SAN DIEGO--(BUSINESS WIRE)--Ignyta, Inc. (Nasdaq: RXDX), a biotechnology company focused on precision medicine in oncology, today announced its first disclosed preclinical data on RXDX-106—its potent, selective, type II pseudo-irreversible inhibitor of TYRO3, AXL and MER (or TAM) and c-MET—will be presented at the 2016 EORTC-NCI-AACR (ENA) Molecular Targets and Cancer Therapeutics Symposium in Munich, Germany, highlighting both the immuno-oncology and targeted therapeutic activity of this novel agent. Additionally, the company will present data on multiple compounds in clinical development from its robust pipeline of molecularly targeted oncology therapies, including entrectinib—an orally available, CNS-penetrant tyrosine kinase inhibitor targeting tumors that harbor TRK, ROS1 or ALK fusions—and RXDX-105—a VEGFR-sparing, potent RET inhibitor.
“We are pleased to introduce preclinical data on RXDX-106 at ENA alongside our promising clinical data for entrectinib and RXDX-105,” said Jonathan Lim, M.D., Chairman and CEO of Ignyta. “RXDX-106 is an intriguing, novel agent that may offer a dual mechanism by potentiating the immune system, while also providing selective activity against key molecular targets involved in both primary oncogenesis and resistance.”
In the presented preclinical data on RXDX-106, researchers demonstrated that the agent is a potent and selective inhibitor of TAM and c-MET, and inhibited TAM-mediated and c-MET-mediated tumor growth in vivo. Additionally, researchers demonstrated, via in vitro and in vivo studies, that RXDX-106, as a single agent, appears to release the molecular brakes on immune activation in macrophages, NK cells, and T cells, resulting in the repolarization of the immune response to elicit an anti-tumor effect. Furthermore, emerging in vivo combination data suggest that RXDX-106 potentiates the activity of anti-PD-1 and anti-CTLA-4 agents. These data further support the continued evaluation of RXDX-106 in both a preclinical and clinical setting (Abstract number 73, Poster number P044; Abstract number 65, Poster number P036).

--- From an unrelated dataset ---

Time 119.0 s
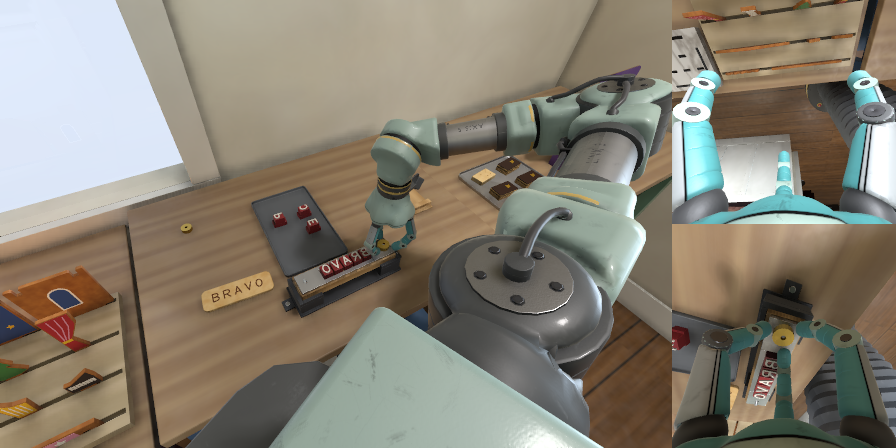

Also presented as part of this poster session were preclinical data on RXDX-105 demonstrating significant anti-tumor activity in models harboring RET fusions (Abstract number 85, Poster number P056), as well as preclinical data on entrectinib showing potent anti-tumor activity in multiple different tumor model systems driven by NTRK1/2/3, ROS1 and ALK fusions, regardless of the fusion partners or the tumor tissue of origin (Abstract number 78, Poster number P049). Additional clinical data on RXDX-105 and entrectinib will be presented later in the week at ENA.
About Ignyta, Inc.
Blazing a New Future for Patients with Cancer™
At Ignyta, we work tirelessly on behalf of patients with cancer to offer potentially life-saving, precisely targeted therapeutics (Rx) guided by companion diagnostic (Dx) tests. Our integrated Rx/Dx strategy allows us to enter uncharted territory, illuminating the molecular drivers of cancer and quickly advancing treatments to address them. This approach embraces even those patients with the rarest cancers, who have the highest unmet need and who may otherwise not have access to effective treatment options. With our pipeline of potentially first-in-class and best-in-class precision medicines, we are pursuing the ultimate goal of not just shrinking tumors, but eradicating cancer relapse and recurrence in precisely defined patient populations.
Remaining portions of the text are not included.